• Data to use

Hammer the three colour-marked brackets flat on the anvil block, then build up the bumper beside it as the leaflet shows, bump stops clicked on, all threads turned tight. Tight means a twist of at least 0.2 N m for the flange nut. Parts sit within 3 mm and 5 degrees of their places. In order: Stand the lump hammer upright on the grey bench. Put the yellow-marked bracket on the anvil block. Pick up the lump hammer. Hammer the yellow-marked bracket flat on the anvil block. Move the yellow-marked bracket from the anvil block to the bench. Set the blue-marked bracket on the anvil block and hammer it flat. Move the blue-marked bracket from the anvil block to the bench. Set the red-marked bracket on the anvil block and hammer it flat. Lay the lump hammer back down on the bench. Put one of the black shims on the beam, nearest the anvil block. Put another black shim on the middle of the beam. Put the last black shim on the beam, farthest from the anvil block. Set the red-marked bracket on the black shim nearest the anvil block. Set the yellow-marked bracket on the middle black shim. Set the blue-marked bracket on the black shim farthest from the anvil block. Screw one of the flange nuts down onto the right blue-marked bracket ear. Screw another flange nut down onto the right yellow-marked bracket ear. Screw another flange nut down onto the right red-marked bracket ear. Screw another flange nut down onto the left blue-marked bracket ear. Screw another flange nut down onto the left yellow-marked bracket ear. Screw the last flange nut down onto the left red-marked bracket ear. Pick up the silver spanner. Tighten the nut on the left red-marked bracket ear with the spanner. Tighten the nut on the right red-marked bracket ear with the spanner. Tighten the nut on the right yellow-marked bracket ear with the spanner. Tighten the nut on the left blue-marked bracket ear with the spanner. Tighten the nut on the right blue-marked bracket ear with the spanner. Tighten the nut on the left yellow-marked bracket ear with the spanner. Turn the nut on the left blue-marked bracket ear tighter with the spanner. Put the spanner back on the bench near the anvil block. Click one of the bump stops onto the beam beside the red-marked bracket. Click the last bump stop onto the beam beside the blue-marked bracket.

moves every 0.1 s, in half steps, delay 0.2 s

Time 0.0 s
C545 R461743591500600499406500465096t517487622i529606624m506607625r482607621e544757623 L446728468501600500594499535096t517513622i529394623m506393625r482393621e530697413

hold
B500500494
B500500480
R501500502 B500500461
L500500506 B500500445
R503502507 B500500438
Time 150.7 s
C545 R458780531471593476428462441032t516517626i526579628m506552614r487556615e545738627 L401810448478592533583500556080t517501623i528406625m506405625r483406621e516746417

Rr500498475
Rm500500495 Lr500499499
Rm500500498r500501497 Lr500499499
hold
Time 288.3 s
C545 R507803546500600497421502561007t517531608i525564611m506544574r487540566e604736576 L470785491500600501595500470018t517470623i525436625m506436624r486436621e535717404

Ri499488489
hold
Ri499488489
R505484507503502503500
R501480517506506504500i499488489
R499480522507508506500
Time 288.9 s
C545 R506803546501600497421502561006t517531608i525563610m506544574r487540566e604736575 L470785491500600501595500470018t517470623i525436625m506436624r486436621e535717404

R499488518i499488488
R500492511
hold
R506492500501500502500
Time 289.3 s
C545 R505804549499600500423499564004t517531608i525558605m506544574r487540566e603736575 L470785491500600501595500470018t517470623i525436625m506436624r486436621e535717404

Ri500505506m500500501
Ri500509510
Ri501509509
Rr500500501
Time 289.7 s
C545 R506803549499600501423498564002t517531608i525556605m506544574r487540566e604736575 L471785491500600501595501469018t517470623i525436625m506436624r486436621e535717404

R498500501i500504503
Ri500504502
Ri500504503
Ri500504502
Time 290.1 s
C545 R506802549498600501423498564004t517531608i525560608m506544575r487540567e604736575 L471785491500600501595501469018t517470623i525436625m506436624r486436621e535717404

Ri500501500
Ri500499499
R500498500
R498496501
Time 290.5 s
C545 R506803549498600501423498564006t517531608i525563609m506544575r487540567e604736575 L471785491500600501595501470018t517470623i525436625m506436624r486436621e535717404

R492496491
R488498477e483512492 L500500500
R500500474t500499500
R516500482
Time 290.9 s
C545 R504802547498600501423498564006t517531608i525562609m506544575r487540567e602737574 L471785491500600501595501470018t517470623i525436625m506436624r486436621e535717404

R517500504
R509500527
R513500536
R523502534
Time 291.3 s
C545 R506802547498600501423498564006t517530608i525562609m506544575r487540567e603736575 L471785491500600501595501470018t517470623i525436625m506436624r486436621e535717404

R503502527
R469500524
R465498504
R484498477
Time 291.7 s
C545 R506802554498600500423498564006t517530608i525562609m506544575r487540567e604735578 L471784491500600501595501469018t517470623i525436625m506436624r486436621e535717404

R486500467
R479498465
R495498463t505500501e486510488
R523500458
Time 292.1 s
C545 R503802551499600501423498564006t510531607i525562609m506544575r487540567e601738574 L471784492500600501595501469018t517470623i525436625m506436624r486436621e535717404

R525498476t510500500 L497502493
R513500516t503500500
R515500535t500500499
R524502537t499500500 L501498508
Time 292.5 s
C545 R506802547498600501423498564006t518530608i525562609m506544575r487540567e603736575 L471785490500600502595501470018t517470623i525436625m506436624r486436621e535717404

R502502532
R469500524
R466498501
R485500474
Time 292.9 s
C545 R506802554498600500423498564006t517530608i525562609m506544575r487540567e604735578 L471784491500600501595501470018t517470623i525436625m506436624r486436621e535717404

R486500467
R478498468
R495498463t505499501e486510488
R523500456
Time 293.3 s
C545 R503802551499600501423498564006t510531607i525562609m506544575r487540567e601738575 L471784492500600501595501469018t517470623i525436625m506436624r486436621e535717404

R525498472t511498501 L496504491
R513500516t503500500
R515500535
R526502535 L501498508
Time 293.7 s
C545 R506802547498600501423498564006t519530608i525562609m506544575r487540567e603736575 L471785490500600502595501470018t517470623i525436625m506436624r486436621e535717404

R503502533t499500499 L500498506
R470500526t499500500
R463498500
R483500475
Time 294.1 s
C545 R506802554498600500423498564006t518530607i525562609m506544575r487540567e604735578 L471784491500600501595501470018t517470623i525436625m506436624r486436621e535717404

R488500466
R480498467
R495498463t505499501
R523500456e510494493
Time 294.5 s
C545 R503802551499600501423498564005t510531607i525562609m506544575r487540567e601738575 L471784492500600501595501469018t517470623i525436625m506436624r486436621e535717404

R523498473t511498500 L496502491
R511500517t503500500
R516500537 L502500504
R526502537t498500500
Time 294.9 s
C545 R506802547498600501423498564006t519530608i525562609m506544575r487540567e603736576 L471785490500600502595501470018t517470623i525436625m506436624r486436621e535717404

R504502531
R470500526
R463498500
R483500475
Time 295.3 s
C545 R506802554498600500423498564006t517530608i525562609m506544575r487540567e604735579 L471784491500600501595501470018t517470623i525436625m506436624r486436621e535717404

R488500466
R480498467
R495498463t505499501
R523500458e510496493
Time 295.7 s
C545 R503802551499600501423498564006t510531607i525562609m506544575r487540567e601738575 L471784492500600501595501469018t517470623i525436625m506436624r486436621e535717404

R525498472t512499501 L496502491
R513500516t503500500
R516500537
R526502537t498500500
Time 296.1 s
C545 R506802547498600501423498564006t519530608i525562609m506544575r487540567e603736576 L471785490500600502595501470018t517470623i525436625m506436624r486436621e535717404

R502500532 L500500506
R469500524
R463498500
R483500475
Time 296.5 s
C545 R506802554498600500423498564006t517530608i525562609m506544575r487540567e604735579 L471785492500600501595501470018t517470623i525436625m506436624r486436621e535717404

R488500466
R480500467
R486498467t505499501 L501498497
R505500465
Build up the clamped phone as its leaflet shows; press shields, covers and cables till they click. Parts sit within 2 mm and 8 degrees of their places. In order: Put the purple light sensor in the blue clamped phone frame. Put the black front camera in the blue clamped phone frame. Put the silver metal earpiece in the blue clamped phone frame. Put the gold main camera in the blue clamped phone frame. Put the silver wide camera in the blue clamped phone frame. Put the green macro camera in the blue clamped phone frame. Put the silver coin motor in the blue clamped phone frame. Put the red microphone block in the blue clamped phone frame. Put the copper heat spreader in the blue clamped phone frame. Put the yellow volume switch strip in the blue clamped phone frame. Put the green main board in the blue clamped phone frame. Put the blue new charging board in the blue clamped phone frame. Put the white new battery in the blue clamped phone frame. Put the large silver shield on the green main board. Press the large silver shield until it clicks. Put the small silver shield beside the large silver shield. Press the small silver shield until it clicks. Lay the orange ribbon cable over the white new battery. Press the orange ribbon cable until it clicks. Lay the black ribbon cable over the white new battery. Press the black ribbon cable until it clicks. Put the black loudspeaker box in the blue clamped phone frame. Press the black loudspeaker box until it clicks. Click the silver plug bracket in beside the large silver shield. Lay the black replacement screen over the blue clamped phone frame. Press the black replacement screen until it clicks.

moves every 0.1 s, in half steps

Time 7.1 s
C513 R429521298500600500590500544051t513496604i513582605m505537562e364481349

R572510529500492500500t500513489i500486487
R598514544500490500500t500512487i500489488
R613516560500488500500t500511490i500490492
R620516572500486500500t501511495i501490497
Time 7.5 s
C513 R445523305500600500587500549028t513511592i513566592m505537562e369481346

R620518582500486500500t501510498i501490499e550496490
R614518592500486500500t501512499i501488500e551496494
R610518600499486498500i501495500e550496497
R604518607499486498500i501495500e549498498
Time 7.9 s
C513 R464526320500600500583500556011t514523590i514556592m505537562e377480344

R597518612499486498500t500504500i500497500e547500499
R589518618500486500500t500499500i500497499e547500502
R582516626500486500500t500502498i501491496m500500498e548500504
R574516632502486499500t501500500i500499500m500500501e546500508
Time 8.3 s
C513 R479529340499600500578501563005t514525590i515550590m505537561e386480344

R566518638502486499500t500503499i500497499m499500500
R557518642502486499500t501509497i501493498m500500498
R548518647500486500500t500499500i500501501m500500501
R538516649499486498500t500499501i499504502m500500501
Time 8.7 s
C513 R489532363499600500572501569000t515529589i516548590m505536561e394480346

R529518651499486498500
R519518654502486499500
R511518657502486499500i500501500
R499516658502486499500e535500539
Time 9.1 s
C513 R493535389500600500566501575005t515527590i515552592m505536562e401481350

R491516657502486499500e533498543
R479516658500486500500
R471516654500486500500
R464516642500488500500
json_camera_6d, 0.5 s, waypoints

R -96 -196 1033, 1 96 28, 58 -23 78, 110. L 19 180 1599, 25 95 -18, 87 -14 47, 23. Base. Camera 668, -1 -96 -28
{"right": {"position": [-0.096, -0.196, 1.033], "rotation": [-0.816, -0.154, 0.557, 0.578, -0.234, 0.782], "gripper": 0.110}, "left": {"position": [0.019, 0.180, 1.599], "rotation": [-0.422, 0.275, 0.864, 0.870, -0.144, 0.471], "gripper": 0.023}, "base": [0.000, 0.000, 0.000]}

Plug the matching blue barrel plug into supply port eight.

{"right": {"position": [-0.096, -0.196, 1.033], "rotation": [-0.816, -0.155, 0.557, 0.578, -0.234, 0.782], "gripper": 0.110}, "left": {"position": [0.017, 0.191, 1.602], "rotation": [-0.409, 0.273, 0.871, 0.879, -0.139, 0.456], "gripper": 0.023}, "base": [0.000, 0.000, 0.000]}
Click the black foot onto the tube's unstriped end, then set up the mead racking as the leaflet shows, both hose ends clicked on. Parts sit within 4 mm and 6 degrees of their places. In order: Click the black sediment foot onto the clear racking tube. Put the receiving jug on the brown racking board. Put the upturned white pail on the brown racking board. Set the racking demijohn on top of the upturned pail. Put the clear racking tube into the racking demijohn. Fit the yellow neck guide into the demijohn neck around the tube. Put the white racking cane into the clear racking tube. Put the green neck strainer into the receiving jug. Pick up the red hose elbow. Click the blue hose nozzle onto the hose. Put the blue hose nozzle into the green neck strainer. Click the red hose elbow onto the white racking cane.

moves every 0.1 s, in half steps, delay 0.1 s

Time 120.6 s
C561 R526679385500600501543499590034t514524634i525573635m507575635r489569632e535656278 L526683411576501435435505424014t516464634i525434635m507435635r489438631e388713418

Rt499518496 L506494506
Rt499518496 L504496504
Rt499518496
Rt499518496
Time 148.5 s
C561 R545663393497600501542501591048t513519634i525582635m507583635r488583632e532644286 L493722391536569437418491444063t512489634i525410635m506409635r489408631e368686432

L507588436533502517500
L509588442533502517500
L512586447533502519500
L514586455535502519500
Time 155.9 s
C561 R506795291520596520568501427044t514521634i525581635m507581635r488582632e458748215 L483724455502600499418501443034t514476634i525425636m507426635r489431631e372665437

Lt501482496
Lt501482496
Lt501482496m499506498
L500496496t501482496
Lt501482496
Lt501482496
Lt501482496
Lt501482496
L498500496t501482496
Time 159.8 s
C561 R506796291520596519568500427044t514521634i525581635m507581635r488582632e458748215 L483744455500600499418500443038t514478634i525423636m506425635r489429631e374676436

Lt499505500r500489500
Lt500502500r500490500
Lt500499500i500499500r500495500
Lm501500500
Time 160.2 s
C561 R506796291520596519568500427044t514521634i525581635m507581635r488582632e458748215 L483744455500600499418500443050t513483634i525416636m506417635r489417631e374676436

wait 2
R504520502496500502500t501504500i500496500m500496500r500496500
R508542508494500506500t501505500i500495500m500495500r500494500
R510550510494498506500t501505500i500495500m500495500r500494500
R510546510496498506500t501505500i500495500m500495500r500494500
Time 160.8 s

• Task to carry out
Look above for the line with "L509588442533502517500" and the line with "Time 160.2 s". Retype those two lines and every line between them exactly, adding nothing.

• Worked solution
L509588442533502517500
L512586447533502519500
L514586455535502519500
Time 155.9 s
C561 R506795291520596520568501427044t514521634i525581635m507581635r488582632e458748215 L483724455502600499418501443034t514476634i525425636m507426635r489431631e372665437

Lt501482496
Lt501482496
Lt501482496m499506498
L500496496t501482496
Lt501482496
Lt501482496
Lt501482496
Lt501482496
L498500496t501482496
Time 159.8 s
C561 R506796291520596519568500427044t514521634i525581635m507581635r488582632e458748215 L483744455500600499418500443038t514478634i525423636m506425635r489429631e374676436

Lt499505500r500489500
Lt500502500r500490500
Lt500499500i500499500r500495500
Lm501500500
Time 160.2 s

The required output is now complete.